Al Fagaly (January 5, 1909 – April 23, 1963) was a Golden Age American cartoonist and creator of Archie Comics' Super Duck and the syndicated gag cartoon There Oughta Be a Law!

==Biography==
Born in Waynesburg, Kentucky, his parents were Robert Valentine Fagaly (1873 – 1950) and Laura Belle Hicks Fagaly (1880 – 1960). He was the 7th great-grandson of Sarah Rapelje, the first child of European descent born in New Amsterdam. His 3rd great-grandfather, 1st Lt. Isaac Bogart Jr. served in the 3rd New York Regiment of the Continental Army during the Revolutionary War and his grandfather, William Harrison Hicks fought in the Civil War (71st Ohio). The family moved to Hood River, Oregon around 1911 before settling in Vancouver, Washington. He was a neighbor of Basil Wolverton.

After serving in the United States Marine Corps, Fagaly returned to Vancouver in the mid-1930s and founded Columbia Photoengraving in order to get the local newspaper, The Columbian, to publish his cartoons. He offered to supply the newspaper engraving plates for free if the newspaper would pay him for the cartoons. Since the cost of photoengraving was much more than the going rate for artwork, the newspaper agreed, and Mr. Fagaly became the staff cartoonist for The Columbian. In 1935, he created a comic strip, Skip Logan, for the Thompson Service in Cincinnati, Ohio.

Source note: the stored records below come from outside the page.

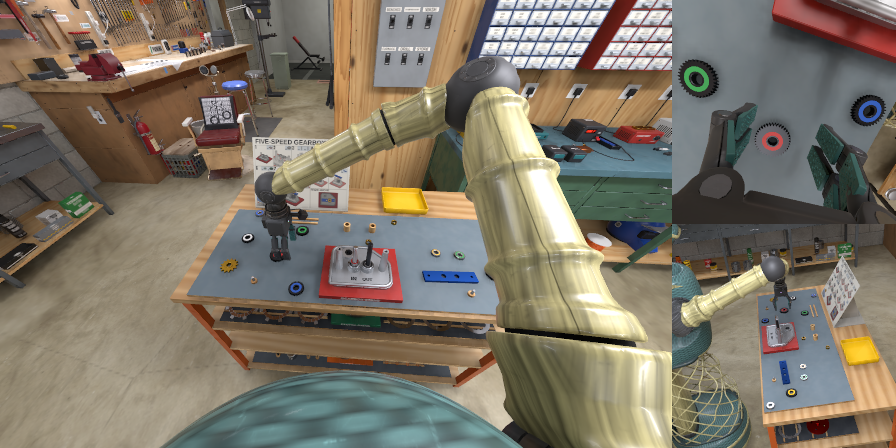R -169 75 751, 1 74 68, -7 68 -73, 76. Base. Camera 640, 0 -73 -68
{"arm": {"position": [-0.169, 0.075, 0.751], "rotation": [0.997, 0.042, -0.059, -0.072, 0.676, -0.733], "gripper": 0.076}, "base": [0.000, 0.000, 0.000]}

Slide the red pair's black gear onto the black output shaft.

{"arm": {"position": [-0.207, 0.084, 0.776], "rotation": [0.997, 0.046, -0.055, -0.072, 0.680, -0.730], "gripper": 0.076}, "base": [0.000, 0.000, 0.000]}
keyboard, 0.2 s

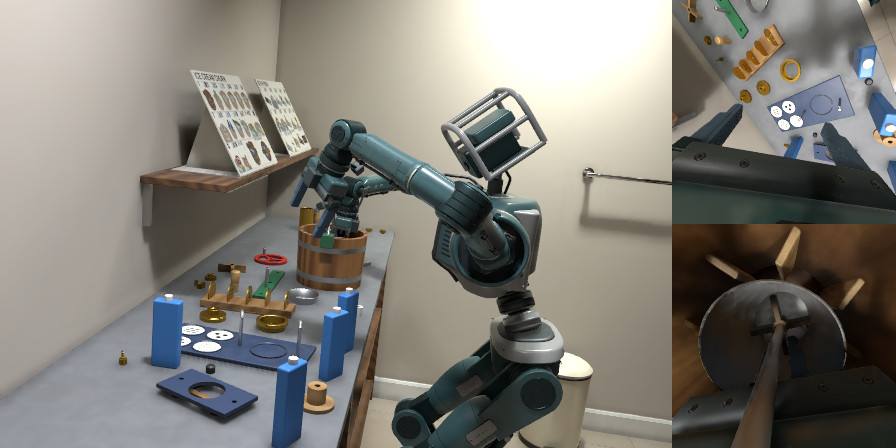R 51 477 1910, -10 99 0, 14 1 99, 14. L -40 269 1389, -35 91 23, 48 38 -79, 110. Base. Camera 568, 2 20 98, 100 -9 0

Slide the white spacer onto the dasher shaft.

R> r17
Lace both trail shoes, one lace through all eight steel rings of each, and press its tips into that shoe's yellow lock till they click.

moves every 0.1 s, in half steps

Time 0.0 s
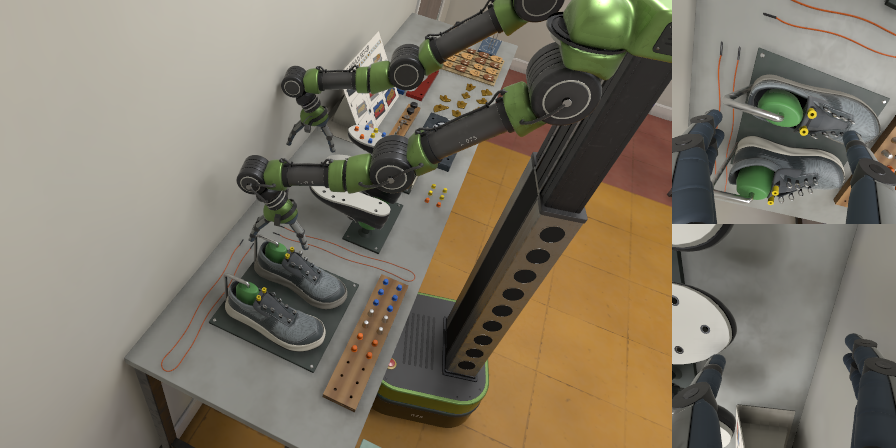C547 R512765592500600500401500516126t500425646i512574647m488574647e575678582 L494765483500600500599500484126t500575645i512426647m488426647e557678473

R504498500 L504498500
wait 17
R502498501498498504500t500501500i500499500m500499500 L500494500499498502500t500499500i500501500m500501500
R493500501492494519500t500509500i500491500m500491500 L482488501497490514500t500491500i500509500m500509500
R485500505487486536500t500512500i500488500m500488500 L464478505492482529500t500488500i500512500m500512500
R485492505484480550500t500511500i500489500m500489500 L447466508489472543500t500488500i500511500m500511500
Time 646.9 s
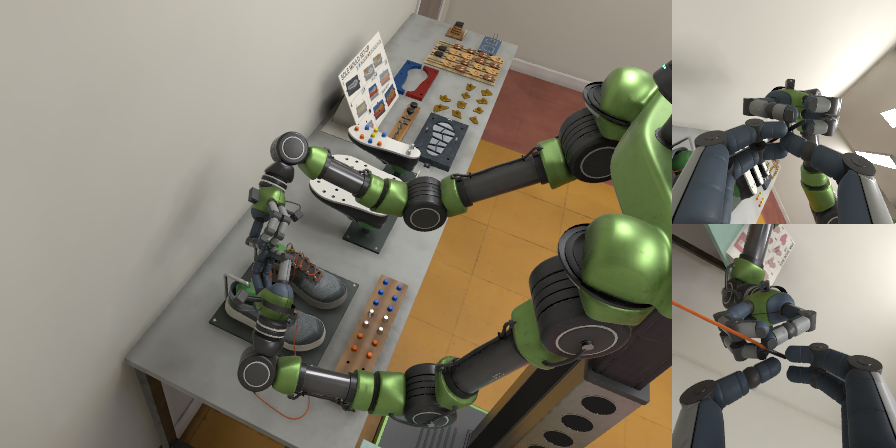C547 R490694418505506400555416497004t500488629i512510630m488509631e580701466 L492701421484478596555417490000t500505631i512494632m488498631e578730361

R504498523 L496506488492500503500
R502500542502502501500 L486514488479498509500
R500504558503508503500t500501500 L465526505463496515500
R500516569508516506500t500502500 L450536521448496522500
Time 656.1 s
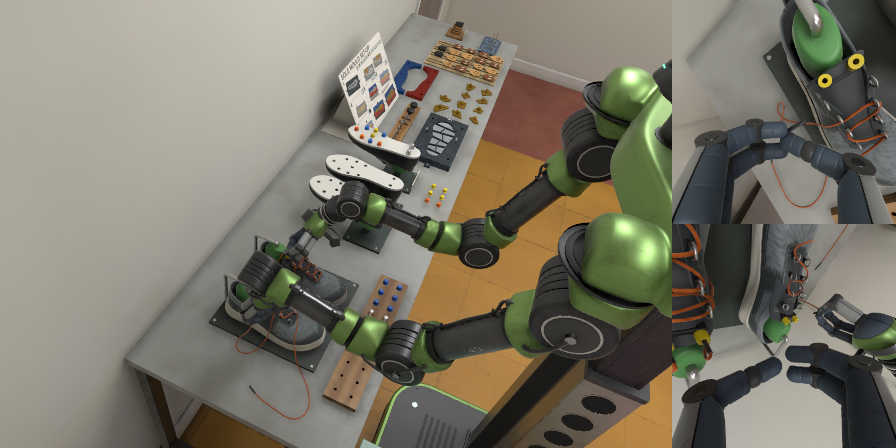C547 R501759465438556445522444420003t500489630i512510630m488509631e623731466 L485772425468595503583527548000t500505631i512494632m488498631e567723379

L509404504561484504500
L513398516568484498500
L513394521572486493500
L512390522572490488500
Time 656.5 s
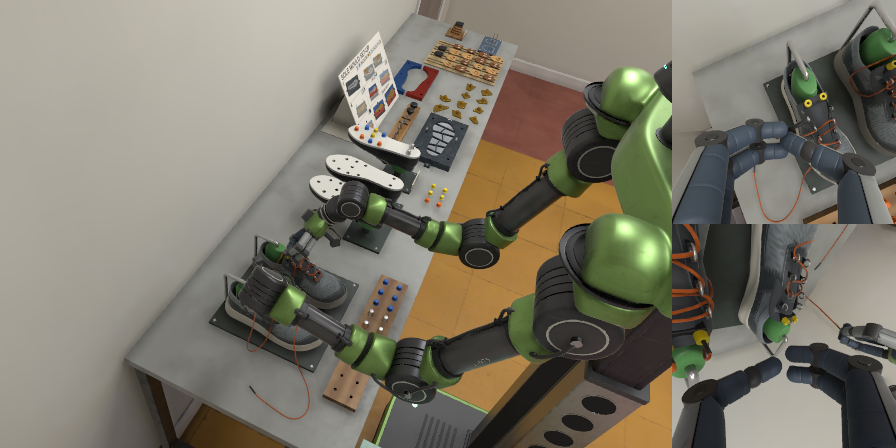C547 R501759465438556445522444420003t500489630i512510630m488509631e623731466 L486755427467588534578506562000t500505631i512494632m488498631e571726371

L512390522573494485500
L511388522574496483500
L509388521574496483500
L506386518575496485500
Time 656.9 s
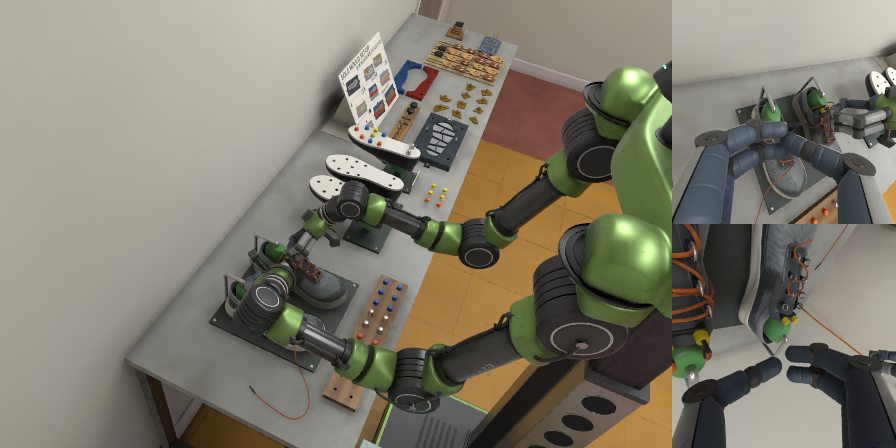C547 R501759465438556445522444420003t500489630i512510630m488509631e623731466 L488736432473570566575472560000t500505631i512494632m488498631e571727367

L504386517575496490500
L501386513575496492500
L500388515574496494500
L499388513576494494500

In 1943 Fagaly was a staff artist first at Timely Comics (sharing an apartment with Mickey Spillane) and then at MLJ Comics (now Archie Comics) when he created the Superman parody Super Duck. He went on to be the lead artist on Super Duck Comics, which debuted in 1944; Fagaly was a main contributor to the title at least through the early 1950s. Fagaly was also the main contributor to Fauntleroy Comics, a spin-off from Super Duck that published three annual issues from 1950 to 1952.

In 1944, while he was living in Nantucket, Massachusetts, Fagaly and MLJ managing editor Harry Shorten co-created the daily gag cartoon There Oughta Be a Law!, syndicated by McClure Newspaper Syndicate. Shorten supplied the stories and Fagaly the art, until his death in 1963. There Oughta be a Law! ran from 1944 to 1984, and was later produced by Frank Borth, Warren Whipple, and Mort Gerberg.